RDNA 2 Ray Tracing

Discussion in 'Architecture and Products' started by Jawed, Dec 8, 2020.

  1. JoeJ

    Veteran Newcomer

    Joined:
    Apr 1, 2018
    Messages:
    1,135
    Likes Received:
    1,290
    Now knowing even RT cores are programmable, i see my previous view of 'flexible AMD' vs. 'fast but limited NV' is pointless - sorry for that.
    Though, the problem remains quite the same:
    It's difficult for both NV and AMD to expose flexibility to devs, because neither can guarantee such things will still work on future HW.
    Proposal: Experimental extensions for research purposes. Can be used for games too, but then future HW requires to patch the games.
    Currently i guess only the big fishes like Epic collaborate with HW vendors, discussing options, doing some tests. Results will lead to new standards and better APIs.
    That's fine, but because the LOD problem has no standard solution, making such public extensions would make sense to spur more research and explore more options.

    However, the situation seems much better than i have thought all the time. Chances we get traversal shaders with Turing support are pretty good i guess.
     
  2. JoeJ

    Veteran Newcomer

    Joined:
    Apr 1, 2018
    Messages:
    1,135
    Likes Received:
    1,290
    Not sure what you disagree about, but i meant the TMU patent gave two options: Either implement traversal loop in FF, or leave it to the shader cores. They did not say what they might use, but it was clear their intersectors operate on 4 boxes back then already.

    With BVH there is no strict need to query all children simultaneously, nor do we have to process them in closest first order. Stackless traversal algorithms usually do neither. (Just to mention - the norm seems ordered traversal using some short stack.)
    A research result of 3 being the optimal branching factor can't be general. It depends on the algorithm, quality of BVH, scene, etc. The only general argument i could come up with is this geometrically one: 'If we want to subdivide space so children have half the size of parents, in 3D space we get an ideal number of 8 children, like an octree.', which is a very weak argument as well.

    Agree about BVH2 being no good idea. But i think we could implement octrees or sparse grids by calling the intersecton multiple times and refine order manually if necessary. That's not really what i'm personally interested in, but hey - i could raytrace my fluid simulator which uses sparse grid.
    What i am interested in is to reuse my GI BVH for HW RT. I use 8 children at max, but at the surface it looks like a quadtree of surfels and has mostly 4 children. I guess it would just work.

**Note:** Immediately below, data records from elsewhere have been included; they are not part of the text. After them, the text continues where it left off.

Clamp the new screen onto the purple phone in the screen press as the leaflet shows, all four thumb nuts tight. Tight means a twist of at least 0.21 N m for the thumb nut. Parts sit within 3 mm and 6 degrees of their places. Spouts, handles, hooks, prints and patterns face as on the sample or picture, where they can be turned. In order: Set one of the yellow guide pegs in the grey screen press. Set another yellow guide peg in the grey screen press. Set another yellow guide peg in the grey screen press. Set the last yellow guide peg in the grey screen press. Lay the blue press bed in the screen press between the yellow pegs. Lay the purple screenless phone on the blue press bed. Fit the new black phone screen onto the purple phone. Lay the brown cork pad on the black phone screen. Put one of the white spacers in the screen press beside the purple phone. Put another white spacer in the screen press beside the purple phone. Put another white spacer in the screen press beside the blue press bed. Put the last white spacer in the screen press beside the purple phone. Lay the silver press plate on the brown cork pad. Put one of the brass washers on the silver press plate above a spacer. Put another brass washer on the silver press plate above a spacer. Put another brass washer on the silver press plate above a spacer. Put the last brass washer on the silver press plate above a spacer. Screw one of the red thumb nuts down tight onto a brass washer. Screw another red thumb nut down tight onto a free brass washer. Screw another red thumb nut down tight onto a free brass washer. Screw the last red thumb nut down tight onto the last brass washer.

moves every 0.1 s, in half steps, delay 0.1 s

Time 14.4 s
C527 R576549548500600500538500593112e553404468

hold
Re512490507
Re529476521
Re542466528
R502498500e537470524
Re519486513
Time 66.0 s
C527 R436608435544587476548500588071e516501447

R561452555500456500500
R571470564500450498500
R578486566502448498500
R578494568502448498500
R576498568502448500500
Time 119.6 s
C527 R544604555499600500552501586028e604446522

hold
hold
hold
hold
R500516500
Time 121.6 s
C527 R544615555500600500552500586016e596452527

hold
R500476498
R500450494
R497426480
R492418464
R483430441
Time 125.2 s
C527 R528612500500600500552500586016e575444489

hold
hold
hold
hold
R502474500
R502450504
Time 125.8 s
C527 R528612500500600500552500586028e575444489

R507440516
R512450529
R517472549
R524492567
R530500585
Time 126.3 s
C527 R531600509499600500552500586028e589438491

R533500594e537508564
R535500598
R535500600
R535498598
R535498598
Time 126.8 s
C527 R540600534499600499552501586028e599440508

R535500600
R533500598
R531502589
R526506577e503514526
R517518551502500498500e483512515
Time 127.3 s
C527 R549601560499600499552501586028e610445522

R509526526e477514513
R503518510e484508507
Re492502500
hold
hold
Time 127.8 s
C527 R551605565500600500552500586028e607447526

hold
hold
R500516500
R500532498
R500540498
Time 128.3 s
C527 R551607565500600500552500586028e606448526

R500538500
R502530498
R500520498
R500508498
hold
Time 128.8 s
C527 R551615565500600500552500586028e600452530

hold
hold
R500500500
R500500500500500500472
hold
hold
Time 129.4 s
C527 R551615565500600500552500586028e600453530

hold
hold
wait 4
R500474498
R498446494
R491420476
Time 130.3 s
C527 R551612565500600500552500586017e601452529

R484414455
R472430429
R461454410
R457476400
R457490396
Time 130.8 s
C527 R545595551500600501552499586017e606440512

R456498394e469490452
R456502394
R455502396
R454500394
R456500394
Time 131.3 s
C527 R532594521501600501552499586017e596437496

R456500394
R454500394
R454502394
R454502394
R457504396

    What i mean is simply... writing some code:

    struct Node
    {
    AABox bbox;
    int childIndex;
    int childCount;

    int parentIndex?
    int adjacencyIndices?
    }

    The intersection instructions take only pointers to bounding boxes, but they do not make assumptions about anything else. So it's completely up to us what acceleration structure we use, and how we traverse it.
    All my talk here is about the idea to not use DXR at all, but implement data structure and traversal in compute. This makes sense because AMD lacks traversal fixed hardware. So we should get the same or better performance than their generic DXR implemenation, with extra features like LOD.

    Did not pay attention to triangles, but only one triangle per node sounds like BVH will take a lot of memory. I assume they may iterate over a list of triangles serially, but no idea.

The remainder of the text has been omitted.